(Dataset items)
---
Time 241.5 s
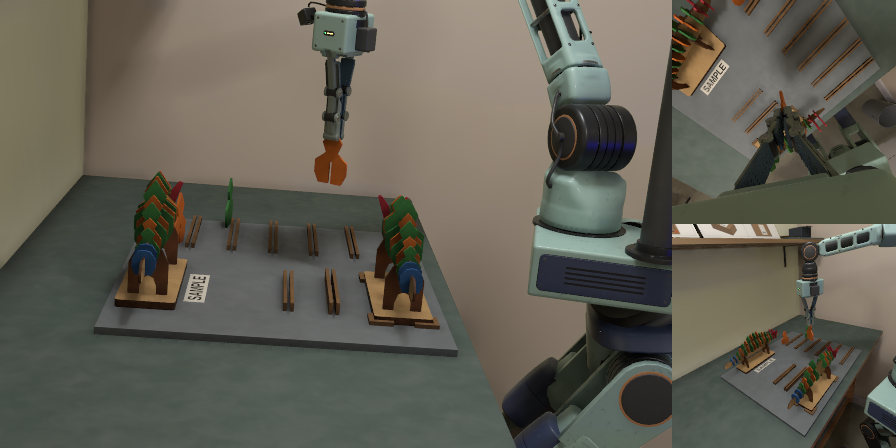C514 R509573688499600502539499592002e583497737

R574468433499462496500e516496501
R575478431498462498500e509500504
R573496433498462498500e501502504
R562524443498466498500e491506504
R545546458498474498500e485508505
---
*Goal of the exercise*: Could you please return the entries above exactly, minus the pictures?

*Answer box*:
Time 241.5 s
C514 R509573688499600502539499592002e583497737

R574468433499462496500e516496501
R575478431498462498500e509500504
R573496433498462498500e501502504
R562524443498466498500e491506504
R545546458498474498500e485508505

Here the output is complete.